The Lodger sets itself apart from others, due to Treger’s imagination and her coloring inside and outside the lines blending fact and fiction -- Brilliantly executed!
As mentioned in the afterword, (I found very intriguing and inspirational), Treger stumbles upon Dorothy Richardson by accident, in the library of London University while searching for an angle on Virginia Woolf for her Ph.D. thesis. While doing so she discovers a review Virginia had written about a writer (Dorothy) whose name she did not recognize. Treger was riveted and began her investigation to Dorothy’s life work, the twelve-volume autobiographical novel-sequence Pilgrimage. With her enduring fascination with Dorothy she was ignited to retell her story; hence, many years later, a rebirth, of this exciting debut novel, The Lodger.
As a research nut and devour such efforts, by an author (also a lover of books about books), the insights, the commentary, and especially the melding of fact and fiction whereas the author uses certain liberties with the facts and time scheme to further enhance focus and narrative in certain areas. After reading some of the elements she eliminated, feel it set the stage magically, even though there are similarities of character and incident between the two works.
I enjoyed the secondary characters, Mrs. Baker and Mr. Cundy in the early scenes with Veronica, and the extraordinary way Dorothy engineered the relationship between Veronica and Benjamin, as well as the shape and tone of Dorothy’s love affairs with both Bertie and Veronica (the author’s creation), and the sexual differences between the two different relationships.

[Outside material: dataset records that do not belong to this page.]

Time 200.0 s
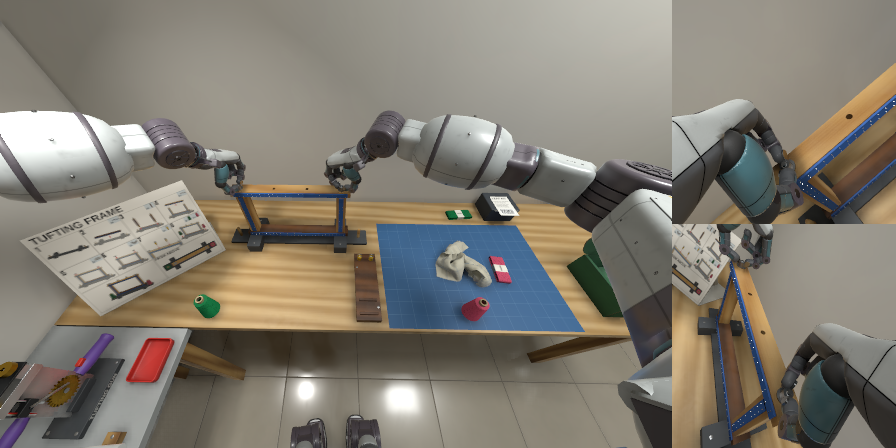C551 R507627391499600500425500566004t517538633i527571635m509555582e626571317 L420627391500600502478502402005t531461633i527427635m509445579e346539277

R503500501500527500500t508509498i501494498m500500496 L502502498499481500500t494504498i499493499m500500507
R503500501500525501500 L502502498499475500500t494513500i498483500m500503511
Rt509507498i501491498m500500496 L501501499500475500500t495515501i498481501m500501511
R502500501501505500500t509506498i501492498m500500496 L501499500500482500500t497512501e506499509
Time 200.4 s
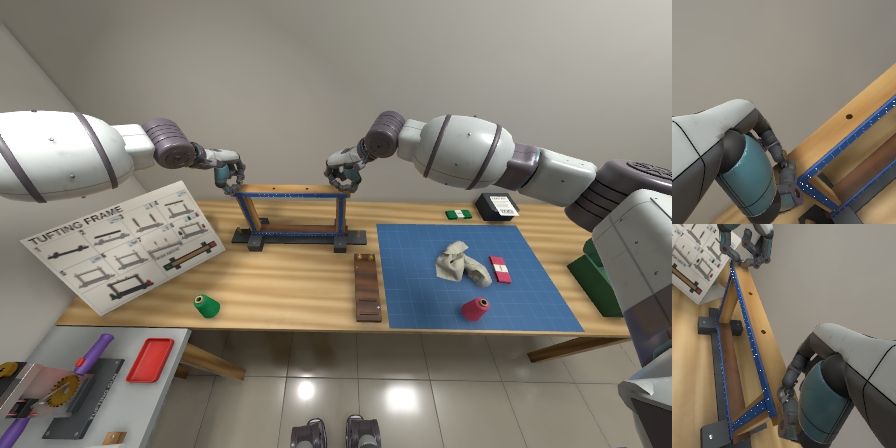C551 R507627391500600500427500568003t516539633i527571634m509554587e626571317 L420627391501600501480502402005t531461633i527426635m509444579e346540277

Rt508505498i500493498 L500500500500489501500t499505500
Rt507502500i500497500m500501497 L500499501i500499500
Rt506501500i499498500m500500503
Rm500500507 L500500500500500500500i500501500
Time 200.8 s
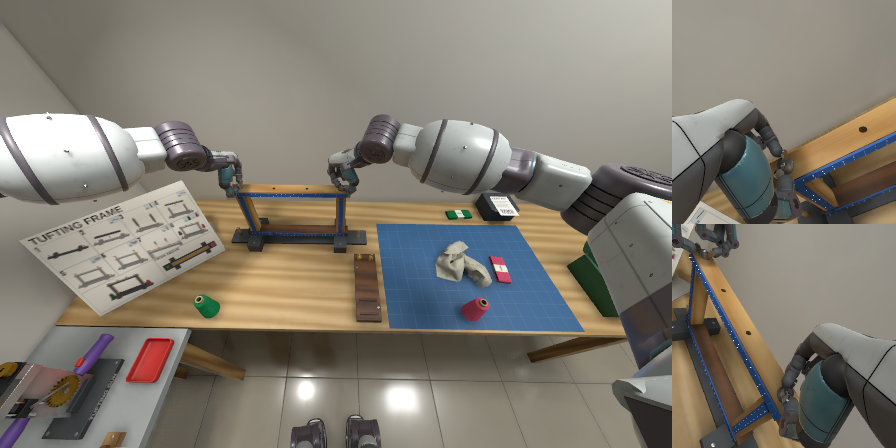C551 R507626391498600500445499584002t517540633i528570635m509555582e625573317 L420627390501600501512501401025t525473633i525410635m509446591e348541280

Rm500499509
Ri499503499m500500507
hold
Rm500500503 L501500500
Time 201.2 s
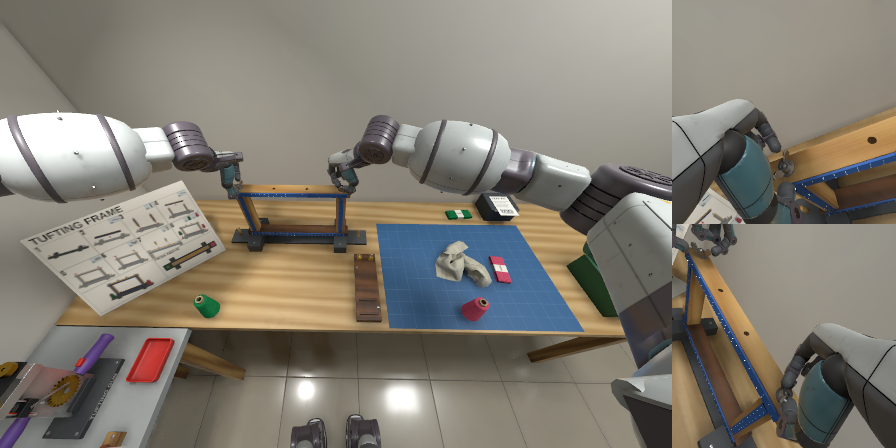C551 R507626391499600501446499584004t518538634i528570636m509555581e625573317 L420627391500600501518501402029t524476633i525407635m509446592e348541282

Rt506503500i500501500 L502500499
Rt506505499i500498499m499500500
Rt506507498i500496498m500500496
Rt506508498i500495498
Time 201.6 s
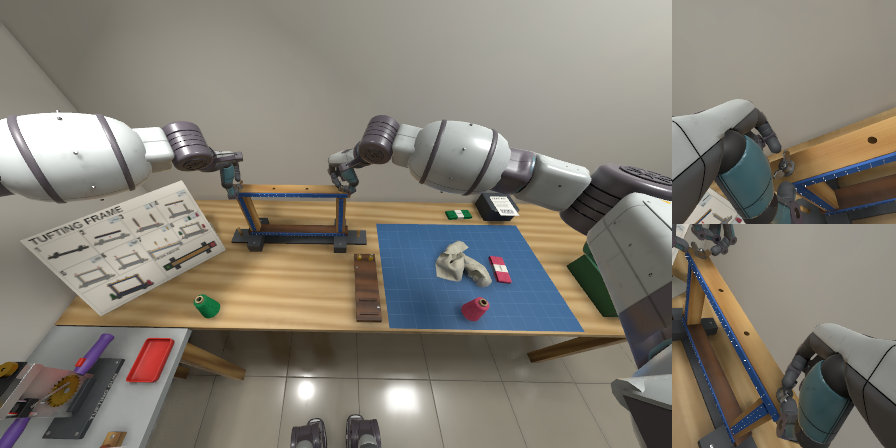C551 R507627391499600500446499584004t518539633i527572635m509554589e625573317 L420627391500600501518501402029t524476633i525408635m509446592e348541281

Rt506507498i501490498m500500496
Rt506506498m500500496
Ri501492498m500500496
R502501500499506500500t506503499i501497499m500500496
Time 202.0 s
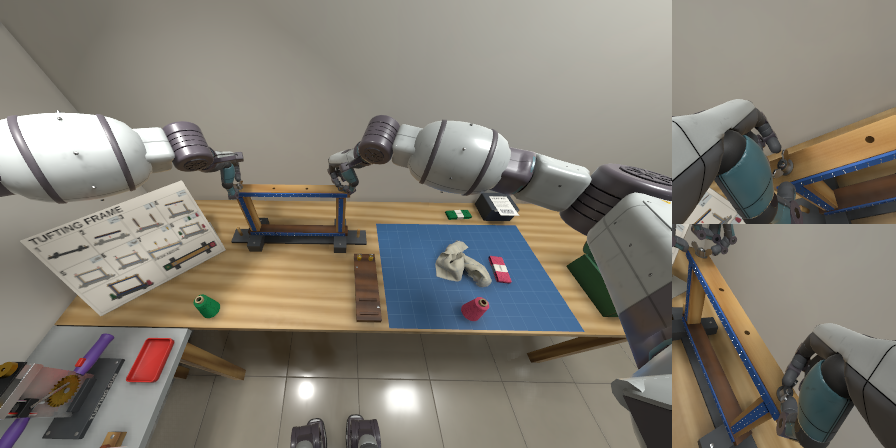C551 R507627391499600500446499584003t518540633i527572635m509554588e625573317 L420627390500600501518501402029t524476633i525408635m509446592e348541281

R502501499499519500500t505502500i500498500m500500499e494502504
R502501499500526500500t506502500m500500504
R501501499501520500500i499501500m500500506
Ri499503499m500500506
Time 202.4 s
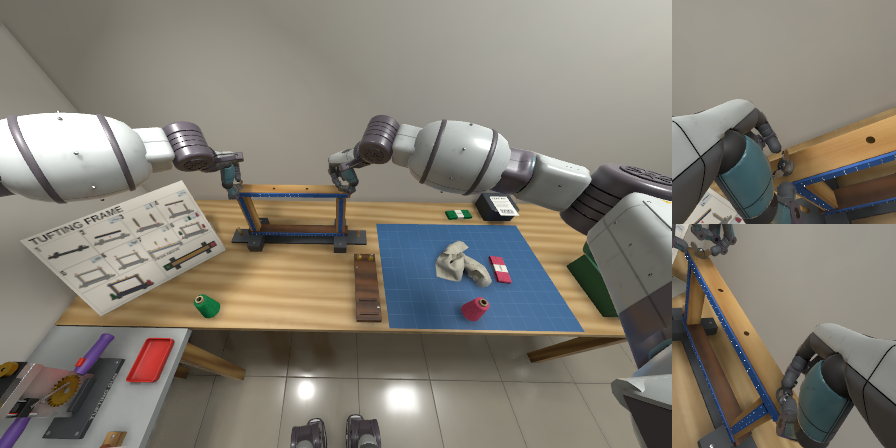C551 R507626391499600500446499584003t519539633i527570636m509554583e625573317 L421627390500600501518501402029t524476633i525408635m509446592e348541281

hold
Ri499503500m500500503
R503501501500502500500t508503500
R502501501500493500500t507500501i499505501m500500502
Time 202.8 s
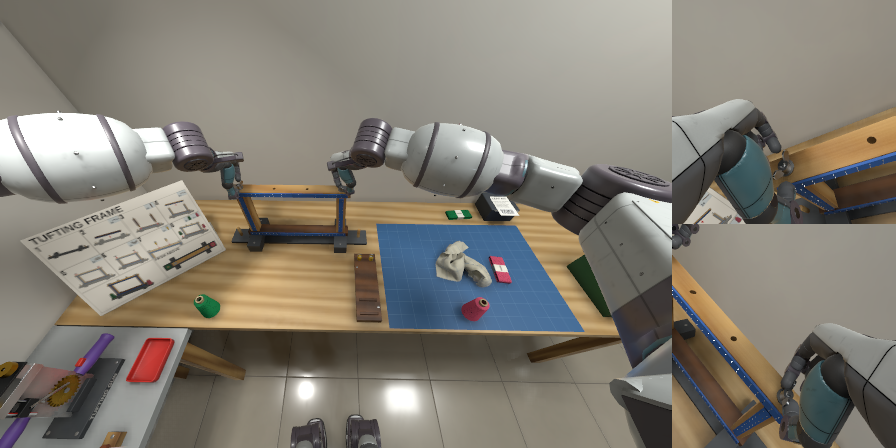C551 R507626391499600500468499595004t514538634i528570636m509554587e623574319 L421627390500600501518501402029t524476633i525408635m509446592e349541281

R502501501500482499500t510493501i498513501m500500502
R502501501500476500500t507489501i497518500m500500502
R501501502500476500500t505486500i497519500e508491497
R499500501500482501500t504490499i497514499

The Lodger is a beautiful intimate novel, and one I highly recommend, as not only an introduction to one of the most important writers of the 20th century; more importantly, an introduction to a talented newfound writer, Louisa Treger for a moving debut novel. Looking forward to many more!
On a Side Note: Suffragettes
Was quite interested in the suffragettes’ movement; members of women's organization (right to vote) movements in the late 19th and early 20th century, particularly in the UK and US. The term "suffragette" is particularly associated with activists in the British women's suffrage movement in the early 20th century, whose demonstrations included chaining themselves to railings and setting fire to mailbox contents. Many suffragettes were imprisoned in Holloway Prison in London, and were force-fed after going on hunger strike. (a part of Veronica’s story).
In the US, women over 21 were first allowed to vote in the territories of Wyoming from 1869 and in Utah from 1870, and with the ratification of the Nineteenth Amendment the suffrage was extended to women across the United States in time for the 1920 presidential election.
Fans of The Paying Guests, will enjoy The Lodger, with some of the similarities with the time, the boarding house and the taboo, female love relationships, even though each is different and unique. However, I enjoyed The Lodger much more!
I also enjoyed the extraordinary moments Dorothy experienced on her bicycle sailing forward, as compared to her life journey:
"As she was lifted off the ground, skimming through the moving air. She was no longer merely struggling along, trying to forget how wobbly she felt. She could actually control the bicycle’s instability. She could steer with confidence, not worrying about crashing into people. She pedaled tirelessly, delighted by her unexpected reservoir of energy and the feeling of freedom and exhilaration. She could not remember ever feeling quite as free. Nothing compared to this. To be able to ride a bicycle transformed life; she felt like a different person."
I also purchased the audiobook performed by talented, Helen Lloyd, classically trained British actor and voice artist, offering an outstanding performance! (Audiobook available now!)